Bolsonaro ameaçou muitas vezes vazar o contrato de fornecimento de vacinas com a Pfizer, e o Ministério da Saúde finalmente o fez. É quebra de contrato, pois o teor do contrato é sigiloso.

O que o governo Bolsonaro pretende obter com mais essa atitude irresponsável?

  1. Cria-se o clima de que há algo suspeito, inconfessável, criminoso, no contrato. Sugere que há uma conspiração dos laboratórios, dos poderosos, dos malignos, dos comunistas, contra o presidente — que fica em sua posição favorita: a de vítima.
  2. A conversa fiada conspiratória é afirmada, repetida e repisada nas redes bolsonaristas de desinformação, mobilizando a militância.
  3. A polêmica gera mídia, mantém o presidente em evidência, e desvia a atenção do que realmente interessa: há quatro mil brasileiros morrendo de Covid por dia.
  4. E, claro, a atitude aumenta o ambiente de insegurança jurídica no país, e contribui para o caos (o que, na visão enviesada de Bolsonaro, é positivo).

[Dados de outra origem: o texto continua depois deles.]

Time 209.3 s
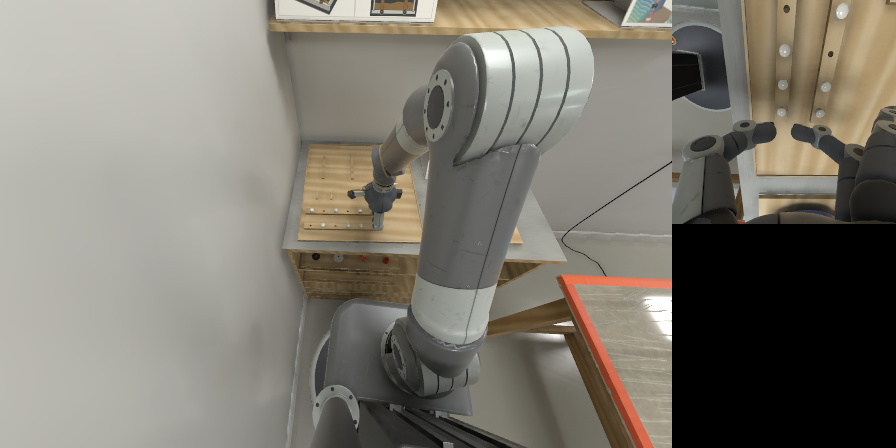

“Mas e se a Pfizer exercer o direito de rescindir unilateralmente o contrato e se recusar a entregar os 100 milhões de vacinas, sem nem por isso abrir mão de receber 1 bilhão de dólares?! E aí, como é que fica?”

Uai, melhor ainda.

Vão morrer muitos milhares de brasileiros a mais… e Bolsonaro poderá botar a culpa na Pfizer.

Dependendo de quem olha, 1 bi de dólar está até barato para conseguir tudo isso de uma penada só.